Kywin Supernaw

No. 29
- Position: Defensive back

Personal information
- Born: June 2, 1975 (age 51) Claremore, Oklahoma, U.S.
- Listed height: 6 ft 1 in (1.85 m)
- Listed weight: 206 lb (93 kg)

Career information
- High school: Skiatook (Skiatook, Oklahoma)
- College: Indiana
- NFL draft: 1998: undrafted

Career history
- Detroit Lions (1998–2001);
- Stats at Pro Football Reference

= Kywin Supernaw =

American football player (born 1975)

Kywin Supernaw (born June 2, 1975) is an American former professional football defensive back who played three seasons with the Detroit Lions of the National Football League (NFL). He played college football at Northeastern Oklahoma A&M College and Indiana University Bloomington.

==Early life and college==
Kywin Supernaw was born on June 2, 1975, in Claremore, Oklahoma. He attended Skiatook High School in Skiatook, Oklahoma. His jersey was retired by Skiatook High in 2010.

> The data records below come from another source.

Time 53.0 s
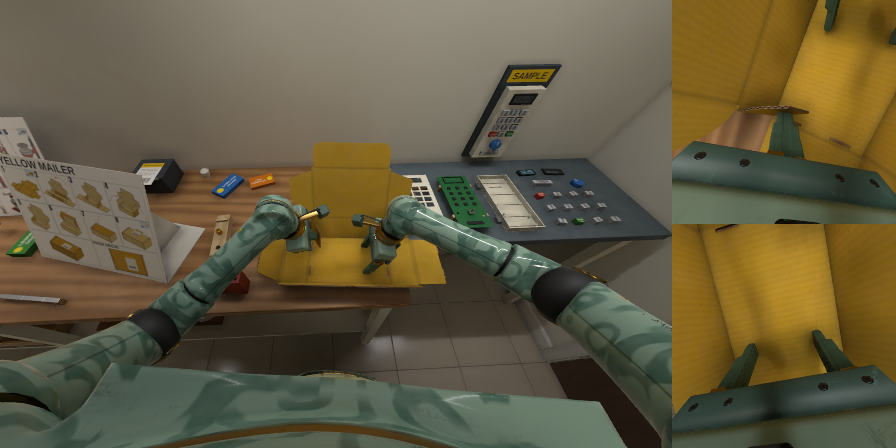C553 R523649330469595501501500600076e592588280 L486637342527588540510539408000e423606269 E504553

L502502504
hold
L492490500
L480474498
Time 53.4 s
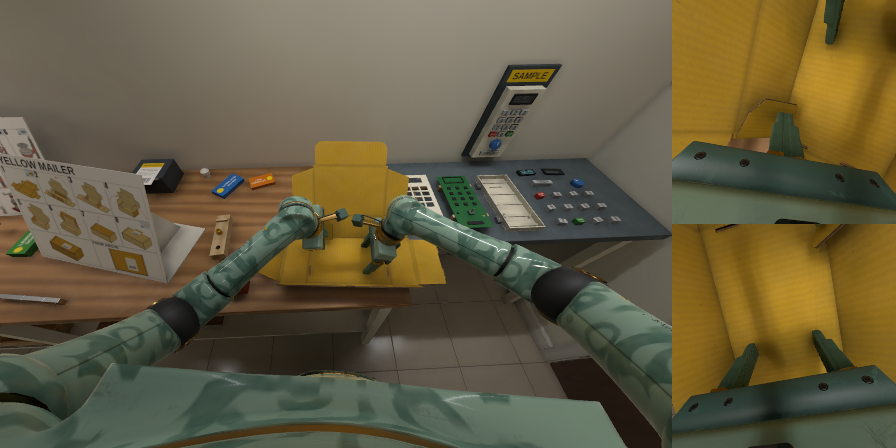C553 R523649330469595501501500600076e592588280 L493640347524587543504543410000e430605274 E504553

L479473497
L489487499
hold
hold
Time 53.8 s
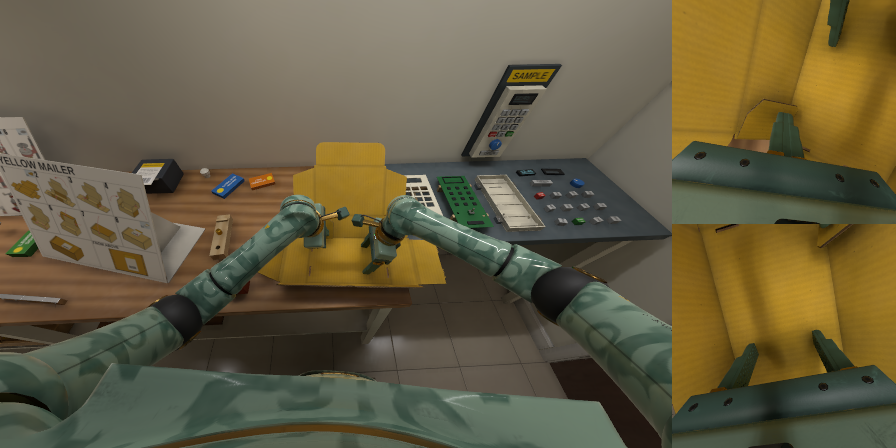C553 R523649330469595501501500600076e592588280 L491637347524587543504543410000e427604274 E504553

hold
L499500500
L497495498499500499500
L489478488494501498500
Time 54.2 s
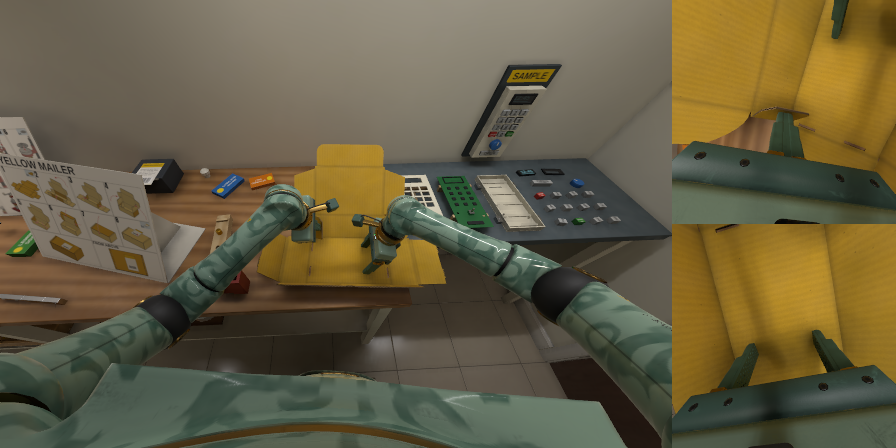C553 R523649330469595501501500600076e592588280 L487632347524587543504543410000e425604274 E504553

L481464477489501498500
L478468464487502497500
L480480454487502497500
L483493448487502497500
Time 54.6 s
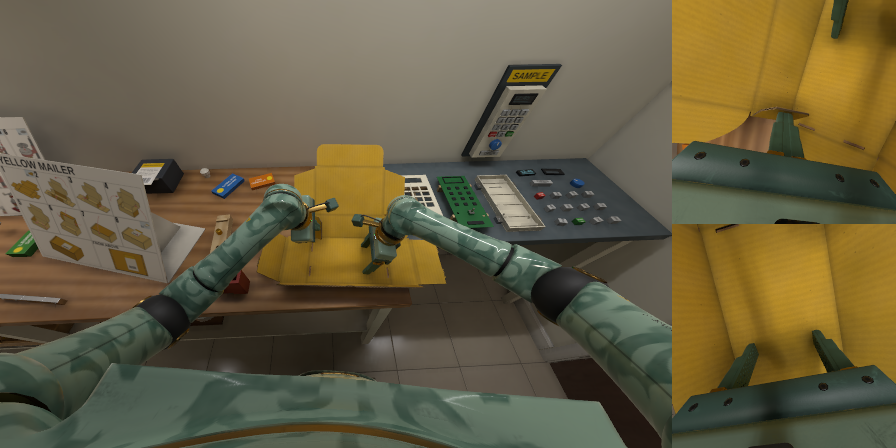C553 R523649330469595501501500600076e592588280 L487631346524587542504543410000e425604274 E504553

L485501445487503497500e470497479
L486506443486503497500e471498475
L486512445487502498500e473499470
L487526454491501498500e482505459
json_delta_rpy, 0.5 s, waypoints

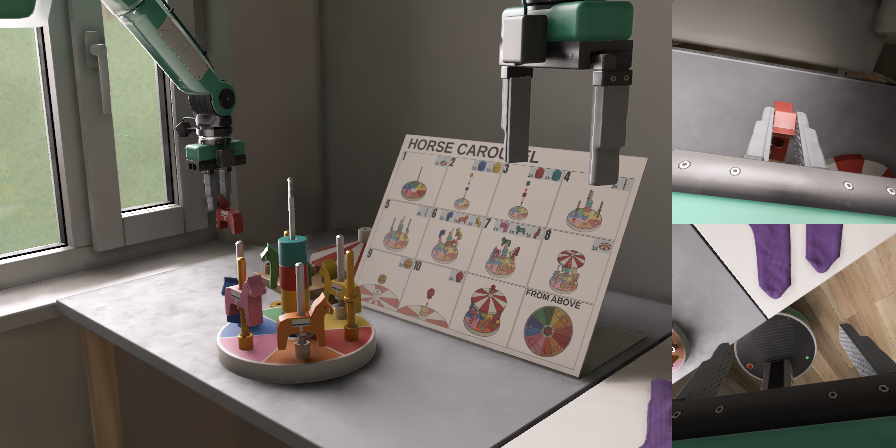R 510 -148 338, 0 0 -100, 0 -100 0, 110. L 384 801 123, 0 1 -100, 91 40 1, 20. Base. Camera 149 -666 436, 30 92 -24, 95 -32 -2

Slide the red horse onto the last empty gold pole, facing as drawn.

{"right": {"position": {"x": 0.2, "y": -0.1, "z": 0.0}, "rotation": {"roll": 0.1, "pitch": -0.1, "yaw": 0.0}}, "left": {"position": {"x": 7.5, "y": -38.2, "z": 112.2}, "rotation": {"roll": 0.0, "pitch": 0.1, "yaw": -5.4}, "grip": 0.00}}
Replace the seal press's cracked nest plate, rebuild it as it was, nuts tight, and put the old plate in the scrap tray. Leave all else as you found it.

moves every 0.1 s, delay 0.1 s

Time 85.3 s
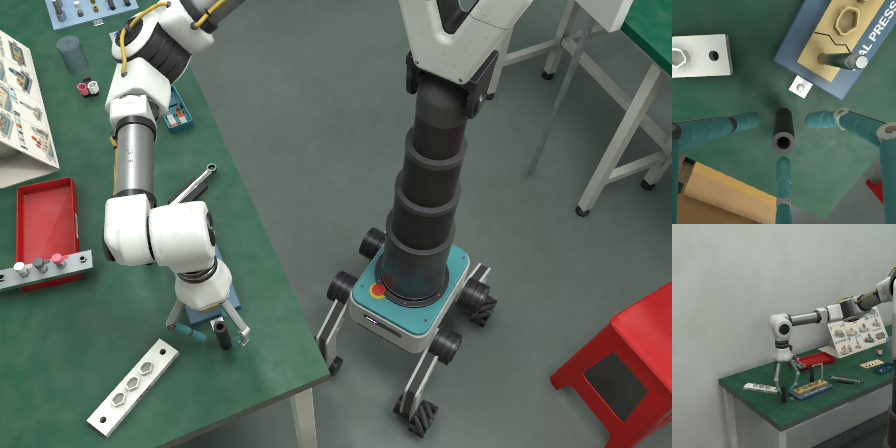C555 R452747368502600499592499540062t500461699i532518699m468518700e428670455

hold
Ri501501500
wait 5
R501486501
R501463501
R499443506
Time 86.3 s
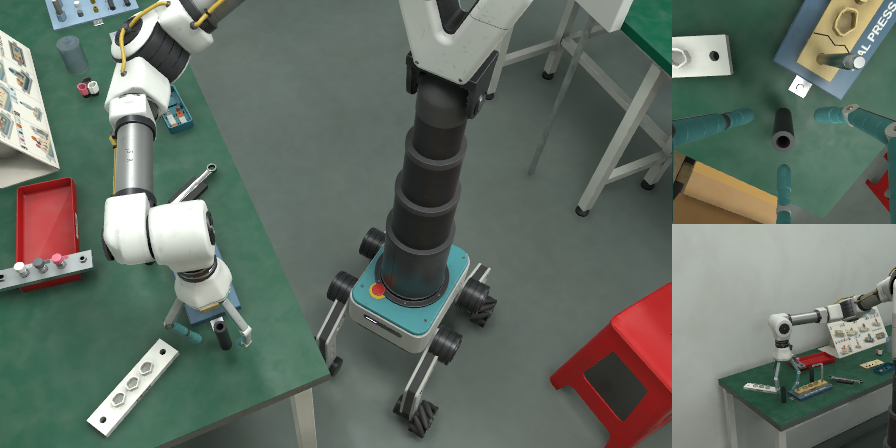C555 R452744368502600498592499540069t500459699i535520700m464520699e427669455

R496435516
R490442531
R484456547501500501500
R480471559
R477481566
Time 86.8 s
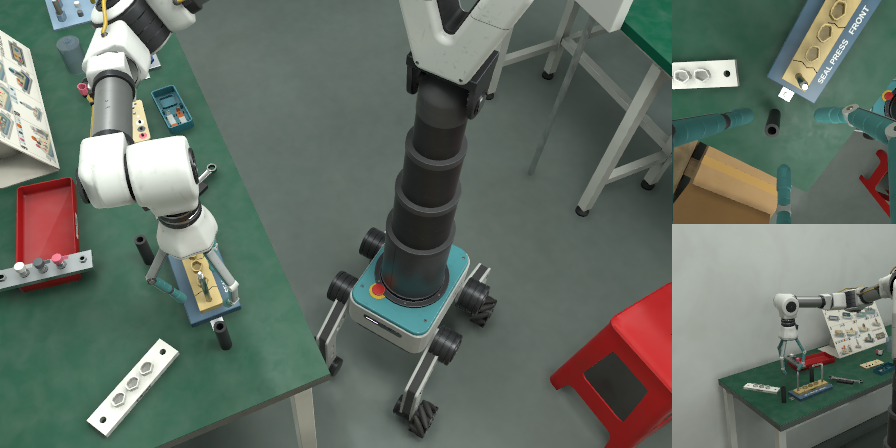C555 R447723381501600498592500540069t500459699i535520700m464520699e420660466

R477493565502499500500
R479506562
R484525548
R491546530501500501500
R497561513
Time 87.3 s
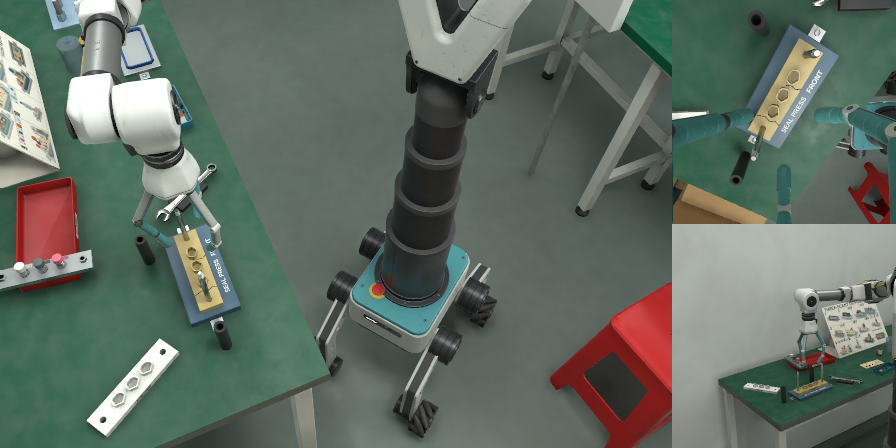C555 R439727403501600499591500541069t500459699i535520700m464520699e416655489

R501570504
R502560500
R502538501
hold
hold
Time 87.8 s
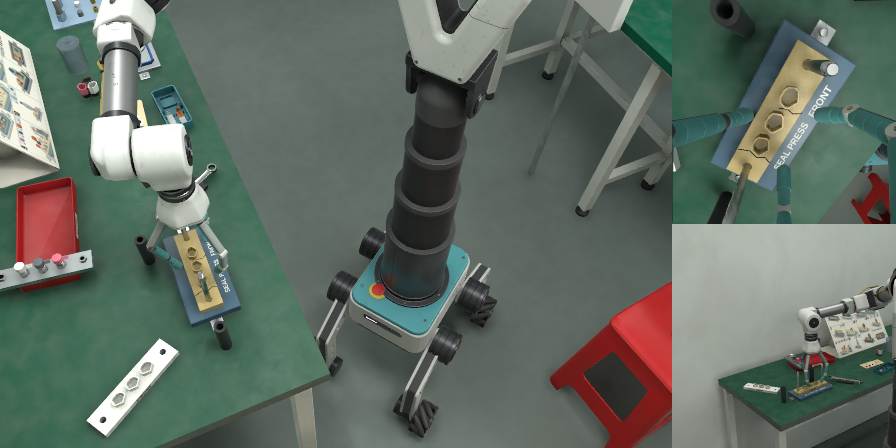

Supernaw first played college football at Northeastern Oklahoma A&M College. He later transferred to play for the Indiana Hoosiers of Indiana University Bloomington, where he was a two-year letterman from 1996 to 1997. He recorded two interceptions for 69 yards and one touchdown in 1996, and three interceptions for 120 yards and one touchdown in 1997.

==Professional career==
Supernaw signed with the Detroit Lions on April 24, 1998, after going undrafted in the 1998 NFL draft. He was released on August 30 but signed to the team's practice squad on September 1. He was promoted to the active roster on December 1, 1998, and played in two games during the 1998 season. Supernaw also appeared in two games in 1999 before being placed on injured reserve on October 14, 1999. He played in 13 games, starting three, during the 2000 season, posting 22 solo tackles and 13 assisted tackles. He missed the entire 2001 season after undergoing neck surgery. Supernaw became a free agent after the season but was not re-signed by the Lions.